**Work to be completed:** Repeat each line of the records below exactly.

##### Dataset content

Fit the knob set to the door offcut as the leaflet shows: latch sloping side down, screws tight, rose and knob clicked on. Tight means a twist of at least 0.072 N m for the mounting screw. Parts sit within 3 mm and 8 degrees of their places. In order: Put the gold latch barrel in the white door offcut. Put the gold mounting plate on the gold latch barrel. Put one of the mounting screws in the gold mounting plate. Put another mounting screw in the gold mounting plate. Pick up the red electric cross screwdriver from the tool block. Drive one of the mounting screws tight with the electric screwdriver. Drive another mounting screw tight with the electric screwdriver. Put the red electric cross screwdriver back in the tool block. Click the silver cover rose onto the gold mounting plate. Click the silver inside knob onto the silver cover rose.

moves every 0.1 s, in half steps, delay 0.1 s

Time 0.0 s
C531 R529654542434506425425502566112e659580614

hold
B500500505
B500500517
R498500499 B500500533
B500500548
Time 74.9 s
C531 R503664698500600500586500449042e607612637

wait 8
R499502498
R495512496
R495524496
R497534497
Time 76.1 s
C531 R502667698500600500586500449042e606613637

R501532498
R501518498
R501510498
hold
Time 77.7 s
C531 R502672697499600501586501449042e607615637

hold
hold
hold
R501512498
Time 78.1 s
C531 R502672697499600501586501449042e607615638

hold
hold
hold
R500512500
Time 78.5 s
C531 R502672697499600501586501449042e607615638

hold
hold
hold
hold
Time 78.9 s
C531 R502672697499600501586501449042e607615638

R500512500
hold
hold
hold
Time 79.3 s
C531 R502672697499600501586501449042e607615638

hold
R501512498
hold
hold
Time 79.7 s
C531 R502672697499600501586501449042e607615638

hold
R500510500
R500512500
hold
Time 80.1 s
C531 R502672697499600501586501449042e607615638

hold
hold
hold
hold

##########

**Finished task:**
Fit the knob set to the door offcut as the leaflet shows: latch sloping side down, screws tight, rose and knob clicked on. Tight means a twist of at least 0.072 N m for the mounting screw. Parts sit within 3 mm and 8 degrees of their places. In order: Put the gold latch barrel in the white door offcut. Put the gold mounting plate on the gold latch barrel. Put one of the mounting screws in the gold mounting plate. Put another mounting screw in the gold mounting plate. Pick up the red electric cross screwdriver from the tool block. Drive one of the mounting screws tight with the electric screwdriver. Drive another mounting screw tight with the electric screwdriver. Put the red electric cross screwdriver back in the tool block. Click the silver cover rose onto the gold mounting plate. Click the silver inside knob onto the silver cover rose.

moves every 0.1 s, in half steps, delay 0.1 s

Time 0.0 s
C531 R529654542434506425425502566112e659580614

hold
B500500505
B500500517
R498500499 B500500533
B500500548
Time 74.9 s
C531 R503664698500600500586500449042e607612637

wait 8
R499502498
R495512496
R495524496
R497534497
Time 76.1 s
C531 R502667698500600500586500449042e606613637

R501532498
R501518498
R501510498
hold
Time 77.7 s
C531 R502672697499600501586501449042e607615637

hold
hold
hold
R501512498
Time 78.1 s
C531 R502672697499600501586501449042e607615638

hold
hold
hold
R500512500
Time 78.5 s
C531 R502672697499600501586501449042e607615638

hold
hold
hold
hold
Time 78.9 s
C531 R502672697499600501586501449042e607615638

R500512500
hold
hold
hold
Time 79.3 s
C531 R502672697499600501586501449042e607615638

hold
R501512498
hold
hold
Time 79.7 s
C531 R502672697499600501586501449042e607615638

hold
R500510500
R500512500
hold
Time 80.1 s
C531 R502672697499600501586501449042e607615638

hold
hold
hold
hold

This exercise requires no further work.